I thought it might be its new coat of leaves, so to say, but the brown buds that fall off worry me. It is in a less than ideal position, very heavy clay and waterlogged much of the winter. I have since realised that this was a mistake (I was a complete newbie to gardening then), but I know about the aversion to root disturbance and have therefore resisted moving it - and prayed it will somehow survive...
for info, I moved my daphne at the end of the first year, it definitely didn't like its first home and was dying. It hasn't grown much the last few years in its new home, but it did flower for the first time this year and it very happy there now, so I'm glad I moved it, as it would have been dead otherwise.
Sometimes you have to just wing it and see, but as I say it would have been dead by now if I hadn't moved it, so had nothing to lose. Love it where it is now.
I had a friend moving from a rented house and the landlord told her she could take what she planted, including a daphne odora marginata. She said she didn't have room for it so I took it. Nice sized root ball and it's fine.
Maybe I'll take a photo tomorrow to show the fasciation and flowers.
It certainly can be done, but I always advise caution. BIG rootball and go for it. Plenty of well composted organic matter mixed in. Just re-doing an old sink with four different miniature daphne cultivars. My little playtime tomorrow before work!
H-C
I figured I had nothing to lose. If I left it behind, I'd not have it. If it moved and it died, I'd not have it, but there was the chance it'd live , and it has.
I'd not recommend it as a routine procedure but I always think .. " plants don't read the rule books"

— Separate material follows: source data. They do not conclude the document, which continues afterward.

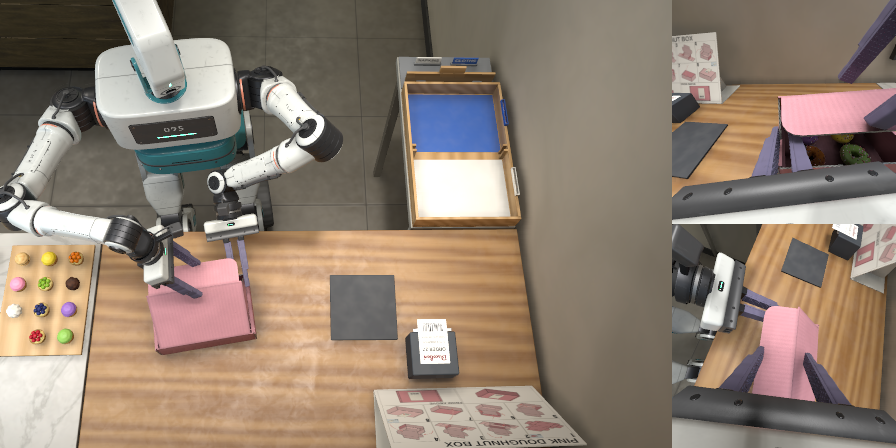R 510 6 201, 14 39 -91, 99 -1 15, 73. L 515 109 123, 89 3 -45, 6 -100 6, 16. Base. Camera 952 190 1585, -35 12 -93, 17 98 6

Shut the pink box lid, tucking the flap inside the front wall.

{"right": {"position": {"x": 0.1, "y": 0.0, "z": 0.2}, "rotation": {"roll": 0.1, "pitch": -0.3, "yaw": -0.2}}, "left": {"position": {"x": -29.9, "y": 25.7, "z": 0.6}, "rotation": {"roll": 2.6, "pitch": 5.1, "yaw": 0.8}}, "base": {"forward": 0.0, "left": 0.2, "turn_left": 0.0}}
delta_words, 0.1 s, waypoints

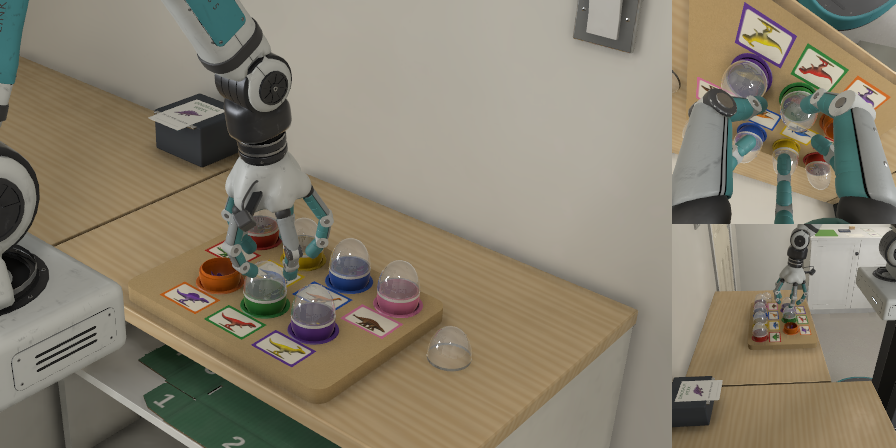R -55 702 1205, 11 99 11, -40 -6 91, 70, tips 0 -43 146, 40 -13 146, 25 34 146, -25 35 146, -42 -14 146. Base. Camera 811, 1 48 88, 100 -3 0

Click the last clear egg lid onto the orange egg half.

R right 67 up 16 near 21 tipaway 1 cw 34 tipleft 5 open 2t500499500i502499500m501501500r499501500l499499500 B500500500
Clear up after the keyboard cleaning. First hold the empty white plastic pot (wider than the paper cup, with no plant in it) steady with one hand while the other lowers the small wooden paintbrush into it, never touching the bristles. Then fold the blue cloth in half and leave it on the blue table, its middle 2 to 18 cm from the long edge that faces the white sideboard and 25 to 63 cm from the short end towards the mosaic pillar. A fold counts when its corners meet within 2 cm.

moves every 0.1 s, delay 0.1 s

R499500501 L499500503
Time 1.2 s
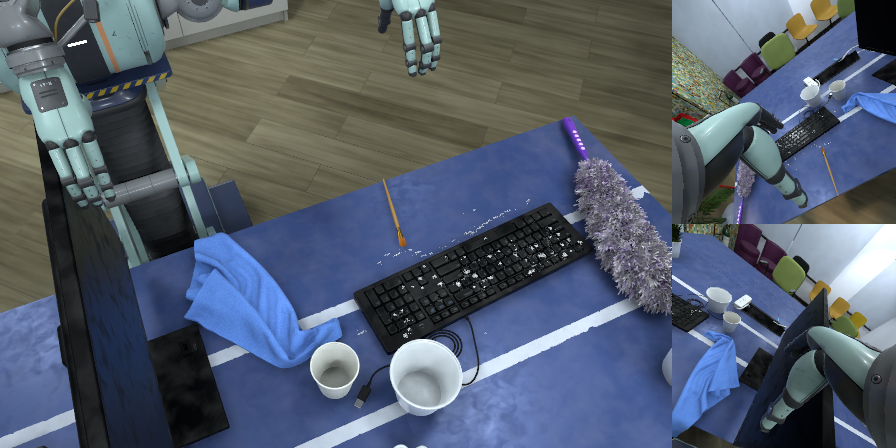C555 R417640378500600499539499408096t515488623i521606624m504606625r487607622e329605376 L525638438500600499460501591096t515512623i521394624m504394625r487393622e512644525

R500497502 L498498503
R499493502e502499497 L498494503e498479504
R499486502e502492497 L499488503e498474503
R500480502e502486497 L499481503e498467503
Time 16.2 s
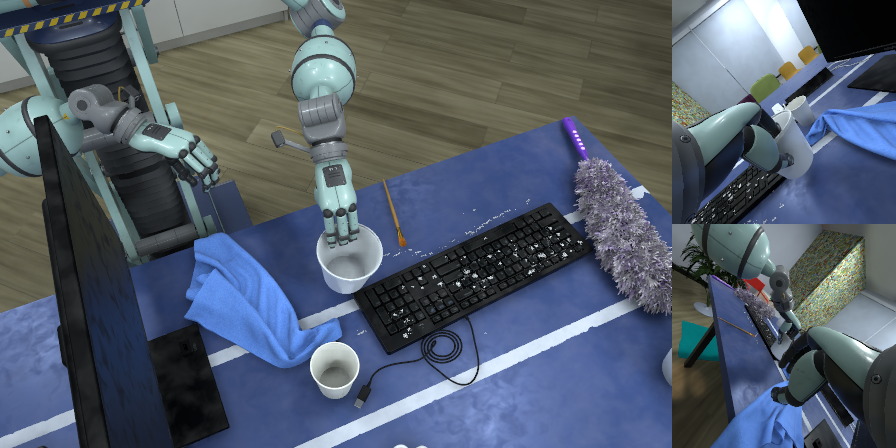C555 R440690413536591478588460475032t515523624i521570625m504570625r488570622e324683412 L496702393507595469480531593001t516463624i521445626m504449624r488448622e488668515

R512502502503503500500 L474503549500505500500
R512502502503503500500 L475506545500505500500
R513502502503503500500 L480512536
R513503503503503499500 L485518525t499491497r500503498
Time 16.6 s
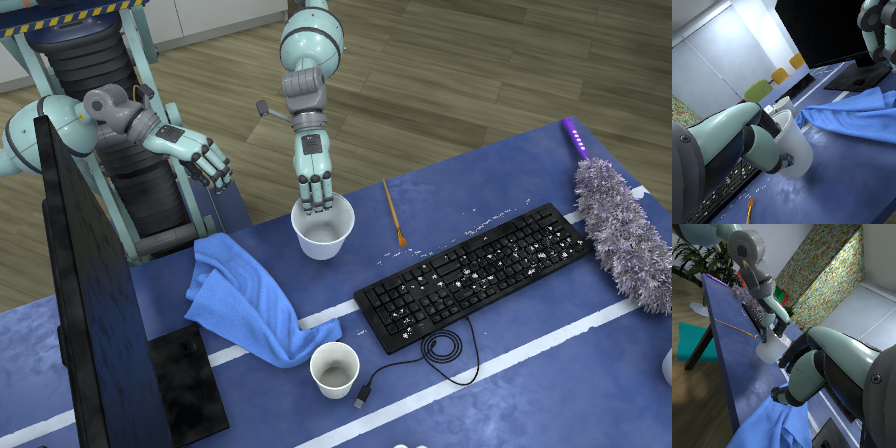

No,they don't! Cistus straggly, flowering at the ends of stems, happily, just not neat and tidy as we like them, hebes similarly unkempt, hellebores germinating everywhere except in the seed trays, willow seedlings assuming you want them in groups in the pots of OTHER plants, acers growing luxuriantly in exposed positions on shallow chalk soils and sun-loving pittosporums thriving in the shade of a huge ash tree in a garden I've recently finished. Perverse, frustrating but never dull
H-C
I work on the principle that living things. ALL living things , want to carry on living and will do their best to do so.